DataChad - Advanced Q&A Using Large Language Models and Vector Databases

Introduction to DataChad V3

DataChad V3 is an innovative application designed to facilitate the process of asking questions about any data source using a blend of modern technologies. By integrating embeddings, vector databases, large language models, and langchains, it provides a robust platform for data interaction.

How Does It Work?

Creating Knowledge Bases: Users can upload any file or enter a path or URL to create Knowledge Bases. These bases can include multiple files of diverse types, formats, and content. Additionally, users can create Smart FAQs, which are organized lists of curated questions and answers.
Data Loading and Chunking: The data from these sources or files is loaded into the system and divided into smaller text document chunks to ease processing.
Embedding the Data: These text chunks are then transformed into embeddings. This process can be done using platforms like OpenAI or Hugging Face.
Storing Embeddings: The embeddings are stored as a vector dataset in Activeloop's database hub, ensuring efficient retrieval and storage.
Building a Langchain: A langchain is constructed by selecting a large language model (LLM), like gpt-3.5-turbo, along with multiple vector stores that act as knowledge bases, plus a unique smart FAQ vector store.
Question-Answering Process: When a user asks a question, the system embeds the input query and performs a similarity search across the vector stores. The results serve as context for the LLM, which generates an apt response.
Chat History: To enhance the user experience, the chat history is stored locally, mimicking a ChatGPT-style conversation.

Important Information

System Requirements: The application requires Python version 3.10 or higher.
Setup Instructions: For local execution or deployment, users need to copy a template environment file (.env.template) and set credentials. Alternatively, they can set system environment variables or store credentials in .streamlit/secrets.toml when hosting via Streamlit.
Configuration Adjustments: Users can modify configurations in datachad/backend/constants.py to enable advanced features.
Support and Contribution: If users encounter data loading issues, they are encouraged to open an Issue or Pull Request and contribute to the project.
Previous Versions: For users preferring the original functionality and UI, previous releases like V1 or V2 are available.

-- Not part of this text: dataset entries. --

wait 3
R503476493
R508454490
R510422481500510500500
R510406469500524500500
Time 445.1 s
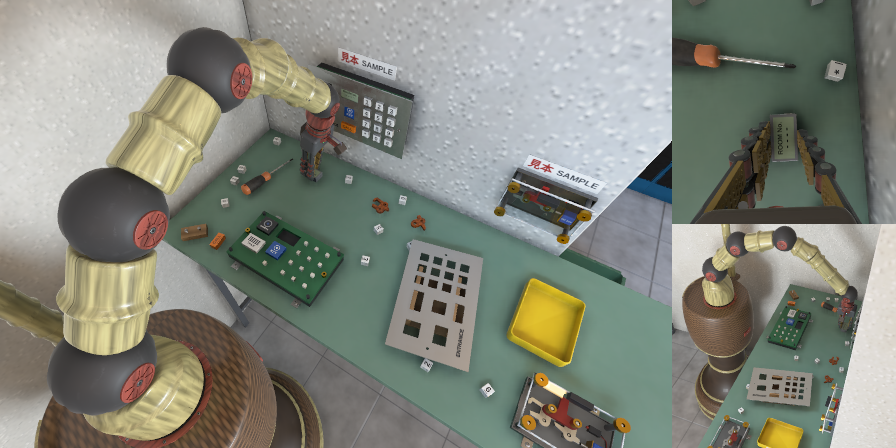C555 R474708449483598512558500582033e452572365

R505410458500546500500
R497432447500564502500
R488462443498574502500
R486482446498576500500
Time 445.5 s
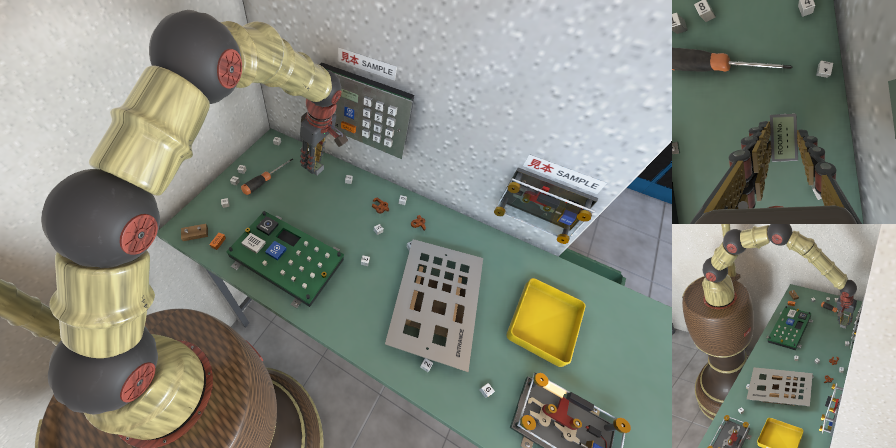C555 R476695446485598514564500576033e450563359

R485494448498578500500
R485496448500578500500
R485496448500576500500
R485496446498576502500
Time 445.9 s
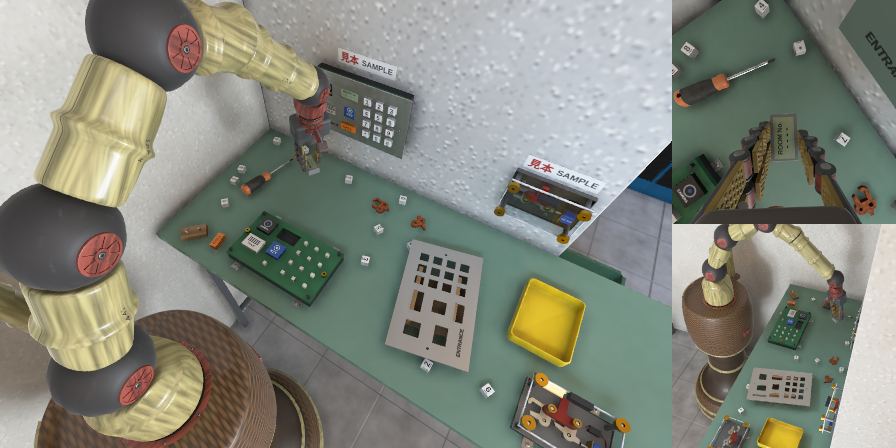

Current Application Interface

DataChad V3 features an updated user interface designed to simplify user interactions.

DataChadV3 Interface

Contribution and Development Opportunities

The project is open to contributions, with several tasks available:

Refactoring utility loaders
Adding model and embedding options
Supporting fully local/private modes
Enabling multi-file uploads to a single dataset
Decoupling DataChad modules from Streamlit
Introducing smart FAQs
Implementing enhancements like user creation, asynchronous I/O, and more
Developing a frontend and possibly containerizing the app

The team welcomes contributors to address these tasks, contributing to the evolution of DataChad V3.